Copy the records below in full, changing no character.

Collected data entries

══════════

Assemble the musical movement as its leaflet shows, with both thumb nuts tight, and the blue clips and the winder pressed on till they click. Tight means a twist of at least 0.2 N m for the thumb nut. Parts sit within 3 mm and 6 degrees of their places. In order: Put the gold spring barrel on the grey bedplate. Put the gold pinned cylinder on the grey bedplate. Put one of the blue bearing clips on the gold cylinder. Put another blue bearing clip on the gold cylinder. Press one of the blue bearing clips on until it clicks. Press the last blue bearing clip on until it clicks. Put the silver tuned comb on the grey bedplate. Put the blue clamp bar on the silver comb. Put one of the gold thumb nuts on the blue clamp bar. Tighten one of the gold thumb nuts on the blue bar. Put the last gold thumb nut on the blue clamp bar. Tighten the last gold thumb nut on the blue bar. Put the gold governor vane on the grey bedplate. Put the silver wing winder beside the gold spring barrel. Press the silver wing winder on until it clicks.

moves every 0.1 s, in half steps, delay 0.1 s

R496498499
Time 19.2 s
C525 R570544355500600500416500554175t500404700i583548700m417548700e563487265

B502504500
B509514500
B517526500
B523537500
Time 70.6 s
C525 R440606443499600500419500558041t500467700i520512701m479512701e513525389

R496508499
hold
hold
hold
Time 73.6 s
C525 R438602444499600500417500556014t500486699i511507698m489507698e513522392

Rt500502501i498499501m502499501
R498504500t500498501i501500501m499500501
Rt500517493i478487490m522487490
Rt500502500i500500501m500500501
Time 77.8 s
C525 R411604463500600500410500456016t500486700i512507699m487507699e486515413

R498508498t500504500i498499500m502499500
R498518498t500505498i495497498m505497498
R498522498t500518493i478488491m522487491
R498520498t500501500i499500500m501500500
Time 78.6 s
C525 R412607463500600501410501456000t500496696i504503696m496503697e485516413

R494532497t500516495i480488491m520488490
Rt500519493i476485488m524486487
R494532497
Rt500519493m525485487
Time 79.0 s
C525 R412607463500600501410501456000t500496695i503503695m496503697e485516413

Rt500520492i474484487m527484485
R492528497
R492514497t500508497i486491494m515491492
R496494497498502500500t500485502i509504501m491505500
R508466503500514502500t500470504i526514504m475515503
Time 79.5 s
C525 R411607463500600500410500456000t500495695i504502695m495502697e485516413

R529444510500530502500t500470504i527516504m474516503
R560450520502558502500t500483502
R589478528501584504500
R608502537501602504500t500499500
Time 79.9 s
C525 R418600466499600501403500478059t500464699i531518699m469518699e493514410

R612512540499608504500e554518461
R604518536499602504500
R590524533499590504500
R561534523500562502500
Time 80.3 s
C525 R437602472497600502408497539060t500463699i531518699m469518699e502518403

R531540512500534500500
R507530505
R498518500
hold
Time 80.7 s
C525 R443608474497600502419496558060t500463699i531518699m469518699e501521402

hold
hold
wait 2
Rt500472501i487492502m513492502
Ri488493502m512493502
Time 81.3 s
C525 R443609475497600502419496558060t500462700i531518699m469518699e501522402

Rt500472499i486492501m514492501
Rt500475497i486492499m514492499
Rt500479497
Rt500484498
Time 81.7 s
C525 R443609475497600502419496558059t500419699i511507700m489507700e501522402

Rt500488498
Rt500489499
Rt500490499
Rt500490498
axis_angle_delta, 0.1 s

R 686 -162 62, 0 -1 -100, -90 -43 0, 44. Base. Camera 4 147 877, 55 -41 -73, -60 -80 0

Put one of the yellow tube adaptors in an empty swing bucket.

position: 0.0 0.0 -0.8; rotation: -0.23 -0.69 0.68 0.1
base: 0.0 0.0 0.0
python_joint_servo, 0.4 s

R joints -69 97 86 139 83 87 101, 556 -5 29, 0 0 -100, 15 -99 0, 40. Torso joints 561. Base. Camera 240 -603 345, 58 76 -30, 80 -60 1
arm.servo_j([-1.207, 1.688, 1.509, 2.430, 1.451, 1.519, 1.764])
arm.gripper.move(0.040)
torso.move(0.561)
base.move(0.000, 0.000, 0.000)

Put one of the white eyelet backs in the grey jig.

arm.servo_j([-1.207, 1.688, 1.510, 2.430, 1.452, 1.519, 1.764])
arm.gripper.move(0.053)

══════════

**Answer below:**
Assemble the musical movement as its leaflet shows, with both thumb nuts tight, and the blue clips and the winder pressed on till they click. Tight means a twist of at least 0.2 N m for the thumb nut. Parts sit within 3 mm and 6 degrees of their places. In order: Put the gold spring barrel on the grey bedplate. Put the gold pinned cylinder on the grey bedplate. Put one of the blue bearing clips on the gold cylinder. Put another blue bearing clip on the gold cylinder. Press one of the blue bearing clips on until it clicks. Press the last blue bearing clip on until it clicks. Put the silver tuned comb on the grey bedplate. Put the blue clamp bar on the silver comb. Put one of the gold thumb nuts on the blue clamp bar. Tighten one of the gold thumb nuts on the blue bar. Put the last gold thumb nut on the blue clamp bar. Tighten the last gold thumb nut on the blue bar. Put the gold governor vane on the grey bedplate. Put the silver wing winder beside the gold spring barrel. Press the silver wing winder on until it clicks.

moves every 0.1 s, in half steps, delay 0.1 s

R496498499
Time 19.2 s
C525 R570544355500600500416500554175t500404700i583548700m417548700e563487265

B502504500
B509514500
B517526500
B523537500
Time 70.6 s
C525 R440606443499600500419500558041t500467700i520512701m479512701e513525389

R496508499
hold
hold
hold
Time 73.6 s
C525 R438602444499600500417500556014t500486699i511507698m489507698e513522392

Rt500502501i498499501m502499501
R498504500t500498501i501500501m499500501
Rt500517493i478487490m522487490
Rt500502500i500500501m500500501
Time 77.8 s
C525 R411604463500600500410500456016t500486700i512507699m487507699e486515413

R498508498t500504500i498499500m502499500
R498518498t500505498i495497498m505497498
R498522498t500518493i478488491m522487491
R498520498t500501500i499500500m501500500
Time 78.6 s
C525 R412607463500600501410501456000t500496696i504503696m496503697e485516413

R494532497t500516495i480488491m520488490
Rt500519493i476485488m524486487
R494532497
Rt500519493m525485487
Time 79.0 s
C525 R412607463500600501410501456000t500496695i503503695m496503697e485516413

Rt500520492i474484487m527484485
R492528497
R492514497t500508497i486491494m515491492
R496494497498502500500t500485502i509504501m491505500
R508466503500514502500t500470504i526514504m475515503
Time 79.5 s
C525 R411607463500600500410500456000t500495695i504502695m495502697e485516413

R529444510500530502500t500470504i527516504m474516503
R560450520502558502500t500483502
R589478528501584504500
R608502537501602504500t500499500
Time 79.9 s
C525 R418600466499600501403500478059t500464699i531518699m469518699e493514410

R612512540499608504500e554518461
R604518536499602504500
R590524533499590504500
R561534523500562502500
Time 80.3 s
C525 R437602472497600502408497539060t500463699i531518699m469518699e502518403

R531540512500534500500
R507530505
R498518500
hold
Time 80.7 s
C525 R443608474497600502419496558060t500463699i531518699m469518699e501521402

hold
hold
wait 2
Rt500472501i487492502m513492502
Ri488493502m512493502
Time 81.3 s
C525 R443609475497600502419496558060t500462700i531518699m469518699e501522402

Rt500472499i486492501m514492501
Rt500475497i486492499m514492499
Rt500479497
Rt500484498
Time 81.7 s
C525 R443609475497600502419496558059t500419699i511507700m489507700e501522402

Rt500488498
Rt500489499
Rt500490499
Rt500490498
axis_angle_delta, 0.1 s

R 686 -162 62, 0 -1 -100, -90 -43 0, 44. Base. Camera 4 147 877, 55 -41 -73, -60 -80 0

Put one of the yellow tube adaptors in an empty swing bucket.

position: 0.0 0.0 -0.8; rotation: -0.23 -0.69 0.68 0.1
base: 0.0 0.0 0.0
python_joint_servo, 0.4 s

R joints -69 97 86 139 83 87 101, 556 -5 29, 0 0 -100, 15 -99 0, 40. Torso joints 561. Base. Camera 240 -603 345, 58 76 -30, 80 -60 1
arm.servo_j([-1.207, 1.688, 1.509, 2.430, 1.451, 1.519, 1.764])
arm.gripper.move(0.040)
torso.move(0.561)
base.move(0.000, 0.000, 0.000)

Put one of the white eyelet backs in the grey jig.

arm.servo_j([-1.207, 1.688, 1.510, 2.430, 1.452, 1.519, 1.764])
arm.gripper.move(0.053)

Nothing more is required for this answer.